Guys -
I’m stuck debugging an EMR failure. Cluster fails 20mins into the enrich job - monitoring shows a spike in memory allocation near the failure, and investigating logs I found the culprit:
2017-06-02 11:56:20,622 FATAL [main] org.apache.hadoop.mapred.YarnChild: Error running child : java.lang.OutOfMemoryError: Java heap space
at java.util.Arrays.copyOfRange(Arrays.java:2694)
at java.lang.String.<init>(String.java:203)
at java.lang.StringBuilder.toString(StringBuilder.java:405)
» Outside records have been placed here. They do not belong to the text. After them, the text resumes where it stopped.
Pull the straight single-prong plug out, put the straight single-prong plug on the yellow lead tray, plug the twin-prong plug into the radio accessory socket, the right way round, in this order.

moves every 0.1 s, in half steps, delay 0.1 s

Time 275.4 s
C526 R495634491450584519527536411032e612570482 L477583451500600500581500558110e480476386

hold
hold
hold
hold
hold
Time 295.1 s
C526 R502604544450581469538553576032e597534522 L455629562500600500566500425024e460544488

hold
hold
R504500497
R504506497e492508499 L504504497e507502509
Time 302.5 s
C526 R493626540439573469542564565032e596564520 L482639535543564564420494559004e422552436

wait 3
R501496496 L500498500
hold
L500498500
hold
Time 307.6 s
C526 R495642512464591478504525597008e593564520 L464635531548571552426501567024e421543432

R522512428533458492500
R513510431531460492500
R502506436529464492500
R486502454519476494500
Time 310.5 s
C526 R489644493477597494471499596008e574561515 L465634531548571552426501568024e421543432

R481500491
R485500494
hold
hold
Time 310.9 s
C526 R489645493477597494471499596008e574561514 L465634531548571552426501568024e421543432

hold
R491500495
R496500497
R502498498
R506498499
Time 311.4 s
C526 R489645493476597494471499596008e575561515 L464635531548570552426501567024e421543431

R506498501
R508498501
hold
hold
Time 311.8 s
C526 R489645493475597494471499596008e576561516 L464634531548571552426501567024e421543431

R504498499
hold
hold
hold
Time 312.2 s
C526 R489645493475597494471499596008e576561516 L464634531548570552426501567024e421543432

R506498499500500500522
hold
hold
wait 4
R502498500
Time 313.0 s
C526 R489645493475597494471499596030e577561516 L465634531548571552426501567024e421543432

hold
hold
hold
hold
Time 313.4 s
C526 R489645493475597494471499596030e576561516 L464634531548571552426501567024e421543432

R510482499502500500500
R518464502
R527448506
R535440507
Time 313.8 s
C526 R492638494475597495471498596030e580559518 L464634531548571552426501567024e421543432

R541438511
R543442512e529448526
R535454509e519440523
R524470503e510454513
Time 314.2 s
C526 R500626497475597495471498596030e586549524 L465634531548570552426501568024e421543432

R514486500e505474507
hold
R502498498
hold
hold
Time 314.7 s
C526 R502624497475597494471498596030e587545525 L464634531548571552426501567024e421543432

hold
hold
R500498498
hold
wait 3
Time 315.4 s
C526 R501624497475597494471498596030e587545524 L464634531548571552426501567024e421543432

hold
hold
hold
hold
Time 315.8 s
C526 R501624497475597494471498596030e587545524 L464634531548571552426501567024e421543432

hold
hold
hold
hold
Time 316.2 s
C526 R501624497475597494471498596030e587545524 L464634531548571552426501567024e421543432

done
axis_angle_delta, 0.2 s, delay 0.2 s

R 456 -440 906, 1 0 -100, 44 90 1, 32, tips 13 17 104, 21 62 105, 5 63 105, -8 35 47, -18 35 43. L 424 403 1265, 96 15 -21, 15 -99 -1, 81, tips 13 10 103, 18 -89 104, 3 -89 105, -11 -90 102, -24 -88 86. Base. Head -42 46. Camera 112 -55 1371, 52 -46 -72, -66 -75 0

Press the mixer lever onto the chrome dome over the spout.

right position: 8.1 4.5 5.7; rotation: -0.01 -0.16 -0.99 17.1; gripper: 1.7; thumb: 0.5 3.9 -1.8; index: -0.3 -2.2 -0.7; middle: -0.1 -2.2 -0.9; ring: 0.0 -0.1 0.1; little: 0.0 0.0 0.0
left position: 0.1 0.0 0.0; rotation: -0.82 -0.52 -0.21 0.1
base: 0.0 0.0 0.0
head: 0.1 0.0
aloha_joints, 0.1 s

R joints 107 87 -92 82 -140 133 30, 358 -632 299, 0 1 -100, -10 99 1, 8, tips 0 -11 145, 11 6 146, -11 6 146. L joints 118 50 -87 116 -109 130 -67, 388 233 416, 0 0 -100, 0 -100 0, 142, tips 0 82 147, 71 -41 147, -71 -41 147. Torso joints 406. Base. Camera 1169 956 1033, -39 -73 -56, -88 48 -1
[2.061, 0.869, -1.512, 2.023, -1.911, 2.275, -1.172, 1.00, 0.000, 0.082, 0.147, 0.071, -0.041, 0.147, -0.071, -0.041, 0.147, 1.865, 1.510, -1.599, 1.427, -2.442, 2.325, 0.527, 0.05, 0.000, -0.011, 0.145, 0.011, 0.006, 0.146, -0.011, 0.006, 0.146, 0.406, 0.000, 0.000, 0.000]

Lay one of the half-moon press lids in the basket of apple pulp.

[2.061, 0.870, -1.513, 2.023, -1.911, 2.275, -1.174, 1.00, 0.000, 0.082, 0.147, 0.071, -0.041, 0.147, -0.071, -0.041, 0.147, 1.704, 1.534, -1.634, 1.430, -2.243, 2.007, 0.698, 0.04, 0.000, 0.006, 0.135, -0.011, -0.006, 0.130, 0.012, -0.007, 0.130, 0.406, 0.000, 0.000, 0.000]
at com.fasterxml.jackson.core.util.TextBuffer.contentsAsString(TextBuffer.java:349)
at com.fasterxml.jackson.core.io.SegmentedStringWriter.getAndClear(SegmentedStringWriter.java:83)
at com.fasterxml.jackson.databind.ObjectMapper.writeValueAsString(ObjectMapper.java:2344)
at org.json4s.jackson.JsonMethods$class.compact(JsonMethods.scala:34)
at org.json4s.jackson.JsonMethods$.compact(JsonMethods.scala:50)
at com.snowplowanalytics.snowplow.enrich.common.outputs.BadRow.toCompactJson(BadRow.scala:101)
at com.snowplowanalytics.snowplow.enrich.hadoop.EtlJob$$anonfun$13$$anonfun$apply$1.apply(EtlJob.scala:189)
at com.snowplowanalytics.snowplow.enrich.hadoop.EtlJob$$anonfun$13$$anonfun$apply$1.apply(EtlJob.scala:188)
at scala.collection.TraversableLike$$anonfun$map$1.apply(TraversableLike.scala:244)
at scala.collection.TraversableLike$$anonfun$map$1.apply(TraversableLike.scala:244)
at scala.collection.immutable.List.foreach(List.scala:318)
at scala.collection.TraversableLike$class.map(TraversableLike.scala:244)
at scala.collection.AbstractTraversable.map(Traversable.scala:105)
at com.snowplowanalytics.snowplow.enrich.hadoop.EtlJob$$anonfun$13.apply(EtlJob.scala:188)
at com.snowplowanalytics.snowplow.enrich.hadoop.EtlJob$$anonfun$13.apply(EtlJob.scala:182)
at com.twitter.scalding.FlatMapFunction.operate(Operations.scala:46)
at cascading.flow.stream.FunctionEachStage.receive(FunctionEachStage.java:99)
at cascading.flow.stream.FunctionEachStage.receive(FunctionEachStage.java:39)
at cascading.flow.stream.FunctionEachStage$1.collect(FunctionEachStage.java:80)
at cascading.tuple.TupleEntryCollector.safeCollect(TupleEntryCollector.java:145)
at cascading.tuple.TupleEntryCollector.add(TupleEntryCollector.java:133)
at com.twitter.scalding.MapFunction.operate(Operations.scala:59)
at cascading.flow.stream.FunctionEachStage.receive(FunctionEachStage.java:99)
at cascading.flow.stream.FunctionEachStage.receive(FunctionEachStage.java:39)
at cascading.flow.stream.SourceStage.map(SourceStage.java:102)
at cascading.flow.stream.SourceStage.run(SourceStage.java:58)
at cascading.flow.hadoop.FlowMapper.run(FlowMapper.java:130)
at org.apache.hadoop.mapred.MapTask.runOldMapper(MapTask.java:455)
at org.apache.hadoop.mapred.MapTask.run(MapTask.java:344)
Monitoring charts
I’m running this cluster with 4x m4.4xlarge
, so it’s unlikely that it doesn’t have enough memory to run this job. Improving instance types and increasing number of instances still result in job failures.
Any ideas what I could do to solve this?
Thanks!!